今後半年~9ヵ月で金価格は「4,750〜5,500ドル」まで上昇か
当社は、今後6〜9ヵ月で金価格が1オンス当たり4,750〜5,500ドルまで上昇する可能性が高いとみています(基本シナリオ、確率70%)。一方で、短期的には弱気の逆風が強まっており、金価格が4,000〜4,750ドル前後にとどまる可能性も高まっています(確率25%)。
3,750〜4,000ドルには強固なサポートラインがあるとみていますが、5,500〜6,250ドルに達する可能性(強気シナリオ、確率5%)は、1〜2月のマクロ環境に比べると低くなっています。

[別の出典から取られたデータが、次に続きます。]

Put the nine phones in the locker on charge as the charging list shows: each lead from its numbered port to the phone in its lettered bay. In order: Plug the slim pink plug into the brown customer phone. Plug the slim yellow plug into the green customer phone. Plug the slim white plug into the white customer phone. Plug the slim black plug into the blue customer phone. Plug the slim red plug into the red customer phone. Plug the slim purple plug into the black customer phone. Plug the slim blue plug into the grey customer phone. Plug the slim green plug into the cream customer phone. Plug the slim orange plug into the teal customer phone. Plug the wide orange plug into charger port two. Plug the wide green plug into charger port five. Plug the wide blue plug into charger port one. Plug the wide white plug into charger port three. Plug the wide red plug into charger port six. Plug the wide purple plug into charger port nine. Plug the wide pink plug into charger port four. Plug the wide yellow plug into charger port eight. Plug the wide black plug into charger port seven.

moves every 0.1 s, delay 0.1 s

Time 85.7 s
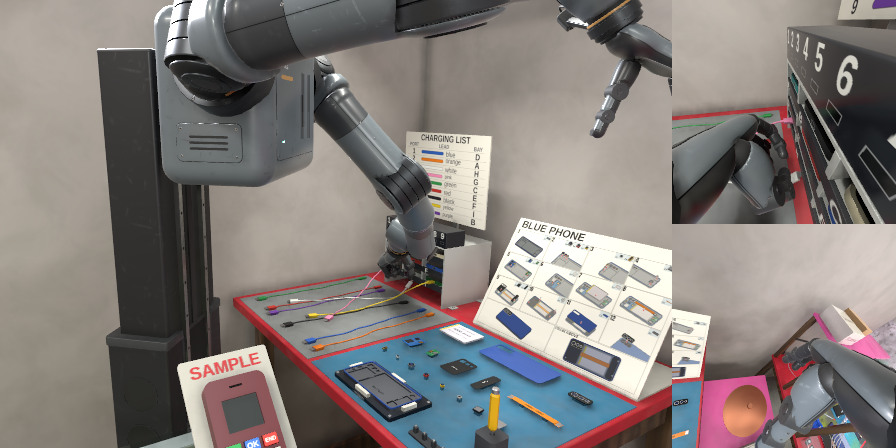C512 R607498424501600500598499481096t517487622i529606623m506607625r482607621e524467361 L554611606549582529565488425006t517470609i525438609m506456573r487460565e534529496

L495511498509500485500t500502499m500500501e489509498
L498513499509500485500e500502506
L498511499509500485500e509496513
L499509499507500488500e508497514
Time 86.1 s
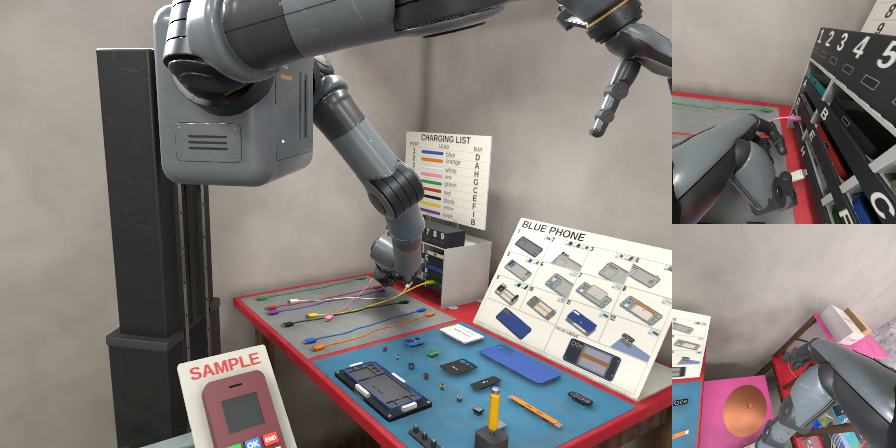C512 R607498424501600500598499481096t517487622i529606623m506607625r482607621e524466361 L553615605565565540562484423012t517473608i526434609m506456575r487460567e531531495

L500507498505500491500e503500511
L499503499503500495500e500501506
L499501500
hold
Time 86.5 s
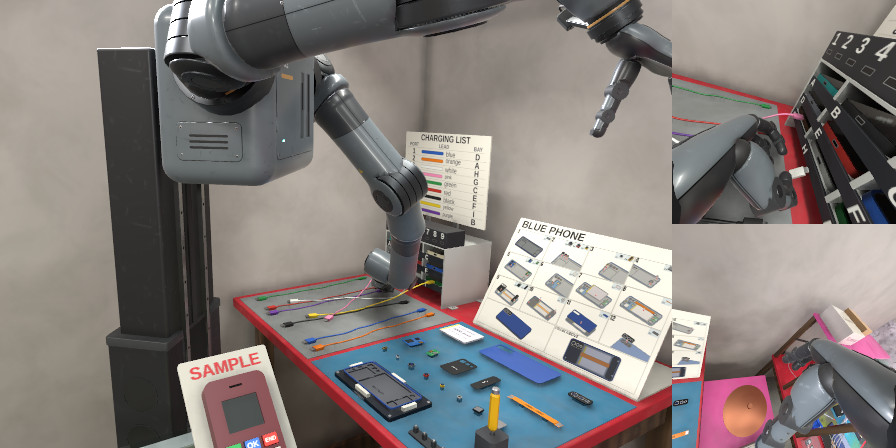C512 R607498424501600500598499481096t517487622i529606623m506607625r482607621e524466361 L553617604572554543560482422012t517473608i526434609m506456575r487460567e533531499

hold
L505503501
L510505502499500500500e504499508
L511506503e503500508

[図表1]今月のチャート:北米、アジア、中国における金ファンドへの資金フロー(2022~2026年上半期、単位:10億ドル)★1
欧米の投資家は金を売り、中国の投資家は金を買う
北米の投資家は4ヵ月で187億ドルを売却する一方、中国は年初来59億ドルの資金流入
金価格を左右する力学が2023年下半期〜2026年第1四半期の安定した強気トレンドから変化するなか、2026年以降、3〜6月の金売りに伴い、地域ごとのファンドへの資金フローには乖離がみられます。
1〜2月には季節的に過去最大となる115億ドルの資金流入がありましたが、北米の投資家はその後4ヵ月間に187億ドルを売却しました。しかし、中国では年初来59億ドルの資金が流入しています。
アジア全体のファンドへの資金フローと合わせ、2026年上半期にアジア地域の買いは合計約126億ドルに達しました※10。これは、イラン紛争時に欧米投資家が見せた資金引き揚げを拡大させる動きをいくらか緩和しています。欧米投資家は、主要4ヵ国の中央銀行がタカ派に転じたことを、引き続き警戒している可能性があります。
中国・アジアの約36億ドル売却は“一時的な調整”か
中国を含むアジアの金ファンド投資家は、5月下旬から6月にかけ、合計約36億ドルを売却しました。しかし、これは一時的な巻き戻しにすぎないのでしょうか。
中国の国内金価格のプレミアムは6月に平均1.0%となり、2025年4月の「解放の日」直後以来の高水準に達しています。これは、2025年後半にアジア向け金ファンドへの流入が総額147億ドルに達する急回復に先行する動きでした※11。
たしかに、中国本土への外貨準備以外の金の輸入は第2四半期に急増し、4月は前年同月比25%増の160トン、5月は同63%増の163トンに急増しました。これは、イラン紛争と原油価格ショックが始まった3月に、金の輸入が同120%増と急拡大した延長線上にあります※12。
依然として底堅い中国の金実需
中国の国内金価格のプレミアムが上昇しているものの、ETFの大量の買いには依然としてつながっていません。ただし、国内の実需は依然として底堅く、今後の強さを示唆している可能性があります。
当社は、中国がけん引するアジア全体の買いの動きは金価格を1オンス当たり4,000ドル前後で支え、2026年下半期には4,500〜5,000ドルに押し上げる可能性があるとみています。これによって、欧米のファンドへの資金フローは4〜5月前半の水準で安定するでしょう。